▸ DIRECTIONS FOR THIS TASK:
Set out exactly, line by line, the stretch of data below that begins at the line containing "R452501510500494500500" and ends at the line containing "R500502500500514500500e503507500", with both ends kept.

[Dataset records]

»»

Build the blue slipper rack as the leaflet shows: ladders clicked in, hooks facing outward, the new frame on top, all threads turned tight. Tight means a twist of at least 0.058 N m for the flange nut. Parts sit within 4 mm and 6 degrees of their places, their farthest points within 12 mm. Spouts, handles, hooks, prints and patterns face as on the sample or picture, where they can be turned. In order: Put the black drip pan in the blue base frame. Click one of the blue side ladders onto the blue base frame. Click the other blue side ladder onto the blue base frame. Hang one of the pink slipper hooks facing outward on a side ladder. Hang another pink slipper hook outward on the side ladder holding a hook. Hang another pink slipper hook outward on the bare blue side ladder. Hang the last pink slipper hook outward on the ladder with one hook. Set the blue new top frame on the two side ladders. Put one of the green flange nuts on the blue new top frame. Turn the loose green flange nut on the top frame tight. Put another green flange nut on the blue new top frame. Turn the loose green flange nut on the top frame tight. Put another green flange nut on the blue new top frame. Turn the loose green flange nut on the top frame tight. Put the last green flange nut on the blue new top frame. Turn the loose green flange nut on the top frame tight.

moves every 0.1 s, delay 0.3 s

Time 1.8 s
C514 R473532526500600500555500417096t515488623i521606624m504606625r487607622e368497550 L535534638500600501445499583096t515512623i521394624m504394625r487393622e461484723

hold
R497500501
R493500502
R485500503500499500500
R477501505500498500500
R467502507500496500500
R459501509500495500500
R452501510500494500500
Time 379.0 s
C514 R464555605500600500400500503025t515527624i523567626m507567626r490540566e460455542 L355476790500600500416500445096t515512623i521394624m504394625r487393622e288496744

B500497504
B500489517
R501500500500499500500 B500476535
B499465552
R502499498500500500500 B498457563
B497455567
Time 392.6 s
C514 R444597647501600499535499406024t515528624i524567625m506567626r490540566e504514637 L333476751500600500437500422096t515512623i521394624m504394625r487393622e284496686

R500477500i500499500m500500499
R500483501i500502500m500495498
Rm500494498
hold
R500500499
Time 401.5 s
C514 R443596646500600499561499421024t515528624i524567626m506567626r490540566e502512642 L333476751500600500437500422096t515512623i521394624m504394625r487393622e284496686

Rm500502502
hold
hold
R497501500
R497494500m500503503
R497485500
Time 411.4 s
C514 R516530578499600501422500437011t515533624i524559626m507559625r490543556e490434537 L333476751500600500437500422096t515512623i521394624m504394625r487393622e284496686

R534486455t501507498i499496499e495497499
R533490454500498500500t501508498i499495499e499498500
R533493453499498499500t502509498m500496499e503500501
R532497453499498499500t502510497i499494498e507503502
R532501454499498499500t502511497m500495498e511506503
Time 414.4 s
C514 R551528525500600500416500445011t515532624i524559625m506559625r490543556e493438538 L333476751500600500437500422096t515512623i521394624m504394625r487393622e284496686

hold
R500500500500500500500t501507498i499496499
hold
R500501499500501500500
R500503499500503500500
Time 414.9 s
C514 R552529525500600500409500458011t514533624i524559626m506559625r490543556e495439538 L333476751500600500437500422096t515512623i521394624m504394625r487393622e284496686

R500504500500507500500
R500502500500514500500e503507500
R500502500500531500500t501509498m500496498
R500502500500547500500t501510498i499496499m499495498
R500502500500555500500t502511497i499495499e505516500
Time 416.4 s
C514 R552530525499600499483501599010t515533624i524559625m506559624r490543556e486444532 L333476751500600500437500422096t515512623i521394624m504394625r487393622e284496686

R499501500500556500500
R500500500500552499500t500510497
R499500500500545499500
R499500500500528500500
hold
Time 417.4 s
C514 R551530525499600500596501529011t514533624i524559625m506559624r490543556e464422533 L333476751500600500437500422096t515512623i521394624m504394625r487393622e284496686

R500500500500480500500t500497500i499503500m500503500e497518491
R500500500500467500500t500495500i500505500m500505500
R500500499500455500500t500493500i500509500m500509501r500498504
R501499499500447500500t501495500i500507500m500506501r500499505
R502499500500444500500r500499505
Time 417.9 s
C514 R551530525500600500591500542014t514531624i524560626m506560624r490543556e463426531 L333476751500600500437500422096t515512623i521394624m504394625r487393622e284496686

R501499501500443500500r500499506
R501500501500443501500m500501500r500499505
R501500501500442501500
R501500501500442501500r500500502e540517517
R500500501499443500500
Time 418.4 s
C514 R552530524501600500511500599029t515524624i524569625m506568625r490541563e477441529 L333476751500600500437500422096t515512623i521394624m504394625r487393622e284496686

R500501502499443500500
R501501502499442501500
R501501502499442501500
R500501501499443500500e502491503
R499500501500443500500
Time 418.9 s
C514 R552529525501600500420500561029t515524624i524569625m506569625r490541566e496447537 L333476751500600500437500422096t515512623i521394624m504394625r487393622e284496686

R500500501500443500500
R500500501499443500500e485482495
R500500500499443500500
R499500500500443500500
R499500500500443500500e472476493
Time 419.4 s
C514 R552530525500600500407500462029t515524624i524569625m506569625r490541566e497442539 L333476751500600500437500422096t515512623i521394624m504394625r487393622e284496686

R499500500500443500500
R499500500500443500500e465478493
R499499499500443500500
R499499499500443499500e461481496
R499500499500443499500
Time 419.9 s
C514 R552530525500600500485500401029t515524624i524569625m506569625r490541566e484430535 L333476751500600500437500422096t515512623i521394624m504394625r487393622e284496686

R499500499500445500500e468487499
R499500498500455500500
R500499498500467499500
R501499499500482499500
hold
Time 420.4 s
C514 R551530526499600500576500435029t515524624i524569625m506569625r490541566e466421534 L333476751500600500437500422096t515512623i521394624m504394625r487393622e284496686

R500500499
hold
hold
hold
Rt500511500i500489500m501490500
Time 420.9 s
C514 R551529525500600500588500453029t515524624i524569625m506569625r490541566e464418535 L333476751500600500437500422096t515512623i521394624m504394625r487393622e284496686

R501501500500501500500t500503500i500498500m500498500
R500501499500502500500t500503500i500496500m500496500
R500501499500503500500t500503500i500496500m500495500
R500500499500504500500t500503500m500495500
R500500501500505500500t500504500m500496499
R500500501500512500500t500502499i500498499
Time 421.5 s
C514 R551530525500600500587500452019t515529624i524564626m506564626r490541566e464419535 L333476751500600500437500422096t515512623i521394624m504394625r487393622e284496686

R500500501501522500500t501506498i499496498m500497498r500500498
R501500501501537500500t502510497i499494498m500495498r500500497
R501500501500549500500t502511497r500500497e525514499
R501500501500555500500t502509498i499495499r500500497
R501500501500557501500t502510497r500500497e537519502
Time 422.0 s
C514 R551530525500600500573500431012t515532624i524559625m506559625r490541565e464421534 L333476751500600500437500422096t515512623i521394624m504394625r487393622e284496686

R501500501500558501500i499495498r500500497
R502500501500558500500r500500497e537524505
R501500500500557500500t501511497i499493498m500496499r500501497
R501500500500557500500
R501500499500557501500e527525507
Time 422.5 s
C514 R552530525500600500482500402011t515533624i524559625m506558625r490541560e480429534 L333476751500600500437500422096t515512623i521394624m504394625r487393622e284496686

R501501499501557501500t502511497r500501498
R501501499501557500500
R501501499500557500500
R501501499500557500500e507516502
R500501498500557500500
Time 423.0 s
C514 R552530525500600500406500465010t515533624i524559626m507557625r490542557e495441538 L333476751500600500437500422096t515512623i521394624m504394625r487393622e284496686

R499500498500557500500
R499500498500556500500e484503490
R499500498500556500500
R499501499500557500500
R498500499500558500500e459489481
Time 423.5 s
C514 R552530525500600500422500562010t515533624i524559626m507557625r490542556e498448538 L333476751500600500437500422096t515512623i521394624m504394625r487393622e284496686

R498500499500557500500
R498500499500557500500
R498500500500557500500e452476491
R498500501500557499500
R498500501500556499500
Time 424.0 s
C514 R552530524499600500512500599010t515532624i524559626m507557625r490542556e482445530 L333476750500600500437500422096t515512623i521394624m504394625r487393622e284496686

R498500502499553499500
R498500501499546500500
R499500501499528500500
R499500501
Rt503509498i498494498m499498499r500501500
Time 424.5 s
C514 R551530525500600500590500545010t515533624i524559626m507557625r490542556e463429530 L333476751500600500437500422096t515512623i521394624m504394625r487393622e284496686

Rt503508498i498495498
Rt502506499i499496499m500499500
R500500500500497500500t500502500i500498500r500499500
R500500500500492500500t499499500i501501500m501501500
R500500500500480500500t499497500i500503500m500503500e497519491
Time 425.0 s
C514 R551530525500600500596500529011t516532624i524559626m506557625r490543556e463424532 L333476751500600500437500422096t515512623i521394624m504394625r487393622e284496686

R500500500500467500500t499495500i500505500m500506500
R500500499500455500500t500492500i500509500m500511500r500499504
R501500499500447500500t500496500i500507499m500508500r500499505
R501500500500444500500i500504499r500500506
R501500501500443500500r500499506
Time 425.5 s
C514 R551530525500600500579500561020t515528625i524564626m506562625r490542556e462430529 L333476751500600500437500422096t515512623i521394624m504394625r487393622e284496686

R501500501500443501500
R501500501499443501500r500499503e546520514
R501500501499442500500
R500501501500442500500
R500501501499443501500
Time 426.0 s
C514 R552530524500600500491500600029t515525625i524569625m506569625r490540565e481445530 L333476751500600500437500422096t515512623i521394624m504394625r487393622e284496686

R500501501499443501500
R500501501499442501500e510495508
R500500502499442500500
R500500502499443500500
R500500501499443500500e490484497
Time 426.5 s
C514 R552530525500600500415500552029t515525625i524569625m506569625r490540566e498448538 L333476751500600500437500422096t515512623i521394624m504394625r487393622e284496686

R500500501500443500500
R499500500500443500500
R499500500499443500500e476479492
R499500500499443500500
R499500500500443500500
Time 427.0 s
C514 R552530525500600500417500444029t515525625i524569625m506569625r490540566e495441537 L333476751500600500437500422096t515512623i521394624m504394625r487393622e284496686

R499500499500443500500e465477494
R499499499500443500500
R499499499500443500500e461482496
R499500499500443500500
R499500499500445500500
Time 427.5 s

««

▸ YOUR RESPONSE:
R452501510500494500500
Time 379.0 s
C514 R464555605500600500400500503025t515527624i523567626m507567626r490540566e460455542 L355476790500600500416500445096t515512623i521394624m504394625r487393622e288496744

B500497504
B500489517
R501500500500499500500 B500476535
B499465552
R502499498500500500500 B498457563
B497455567
Time 392.6 s
C514 R444597647501600499535499406024t515528624i524567625m506567626r490540566e504514637 L333476751500600500437500422096t515512623i521394624m504394625r487393622e284496686

R500477500i500499500m500500499
R500483501i500502500m500495498
Rm500494498
hold
R500500499
Time 401.5 s
C514 R443596646500600499561499421024t515528624i524567626m506567626r490540566e502512642 L333476751500600500437500422096t515512623i521394624m504394625r487393622e284496686

Rm500502502
hold
hold
R497501500
R497494500m500503503
R497485500
Time 411.4 s
C514 R516530578499600501422500437011t515533624i524559626m507559625r490543556e490434537 L333476751500600500437500422096t515512623i521394624m504394625r487393622e284496686

R534486455t501507498i499496499e495497499
R533490454500498500500t501508498i499495499e499498500
R533493453499498499500t502509498m500496499e503500501
R532497453499498499500t502510497i499494498e507503502
R532501454499498499500t502511497m500495498e511506503
Time 414.4 s
C514 R551528525500600500416500445011t515532624i524559625m506559625r490543556e493438538 L333476751500600500437500422096t515512623i521394624m504394625r487393622e284496686

hold
R500500500500500500500t501507498i499496499
hold
R500501499500501500500
R500503499500503500500
Time 414.9 s
C514 R552529525500600500409500458011t514533624i524559626m506559625r490543556e495439538 L333476751500600500437500422096t515512623i521394624m504394625r487393622e284496686

R500504500500507500500
R500502500500514500500e503507500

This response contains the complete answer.